The teachings fall into two broad categories: instructions and insights.

Day 144, for example, gives us a mindful breathing practice culminating in the lines, ‘Breathing in, I am aware of my body. Breathing out, I smile to my whole body.’

There’s an emphasis on positivity in Thich Nhat Hanh’s instructions. Our natural state is joy, he suggests, and we’d save ourselves a lot of trouble if we could appreciate that.

That emphasis isn’t there as strongly in his insight teachings. For example, on day 173: ‘When conditions are sufficient, something manifests. That is what we call a ‘formation’. The flower is a formation, and so are the clouds and the sun. I am a formation, and you are a formation.’

Similarly, on Day 62, he compares life to a kaleidoscope of changing patterns. ‘Should we cry every time one of these manifestations comes to an end?’

Core Buddhist tenets are being emphasised here: that life is contained in the present moment, and that the material world is constantly changing and unstable.

These truths may strike the reader as stark, presented as they are without back-up explanation.
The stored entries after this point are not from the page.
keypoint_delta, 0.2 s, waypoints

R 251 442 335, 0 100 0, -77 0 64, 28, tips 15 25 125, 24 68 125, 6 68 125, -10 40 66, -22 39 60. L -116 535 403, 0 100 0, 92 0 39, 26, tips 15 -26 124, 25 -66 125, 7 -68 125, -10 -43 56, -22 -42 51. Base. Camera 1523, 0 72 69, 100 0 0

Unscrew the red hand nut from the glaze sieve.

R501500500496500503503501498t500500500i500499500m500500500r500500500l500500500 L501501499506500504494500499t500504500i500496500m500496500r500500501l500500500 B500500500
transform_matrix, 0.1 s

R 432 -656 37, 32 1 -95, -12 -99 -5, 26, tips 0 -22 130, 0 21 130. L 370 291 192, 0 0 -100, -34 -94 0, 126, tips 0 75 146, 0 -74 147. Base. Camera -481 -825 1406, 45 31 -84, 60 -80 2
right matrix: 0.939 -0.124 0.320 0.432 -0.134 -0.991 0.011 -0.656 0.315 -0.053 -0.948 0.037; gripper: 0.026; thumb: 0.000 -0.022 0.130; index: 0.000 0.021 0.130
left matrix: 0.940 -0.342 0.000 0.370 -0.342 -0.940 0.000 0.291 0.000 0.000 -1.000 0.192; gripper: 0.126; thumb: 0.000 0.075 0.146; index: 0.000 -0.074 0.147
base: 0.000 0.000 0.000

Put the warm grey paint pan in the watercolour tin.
It makes the book an interesting mixture of comfort and challenge. Perhaps this reflects the two main practices within Buddhist meditation, Samatha (calming) and Vipassana (insight).

Editor Melvin McLeod is at pains to point out that the insight teachings are not ‘mere aphorisms to cheer us up or inspire us (though they do both). They are transformative insights and instructions, and we need to let them seep below the surface level of our intellect into our heart and guts, where wisdom gestates and real change happens.’

That would obviously be a fantastic outcome, but I’m not sure that reading this book on its own is enough to make it happen.

Having said that, who knows? Even if this is the only Buddhist book you ever read, bite-sized wisdom is a lot better that no wisdom at all. And even if we do take the teachings as aphorisms, at least they are thought-provoking ones.

Thich Nhat Hanh is sometimes criticised for endlessly presenting old teachings in new formats (and it’s possible to see this latest offering in that light, too).

But different formats undeniably make Buddhist teachings available and acceptable for the first time to a wider variety of people. Furthermore, re-presenting old ideas in new contexts can also be very powerful for those who are already familiar with them.

And so it is with ‘Your true home.’ While the meditation suggestions calm and focus us, the insight pages exert a ‘drip-drip’ effect. One day next year or in years to come (unlike a calendar, the pages are not dated, just tactfully numbered), we may read the right words at the right time and suddenly and unexpectedly recognize the living truth they are pointing to.

In the words of Thich Nhat Hanh, ‘When conditions are sufficient, something manifests.’ Putting the word out there in different ways is one method of helping establish them.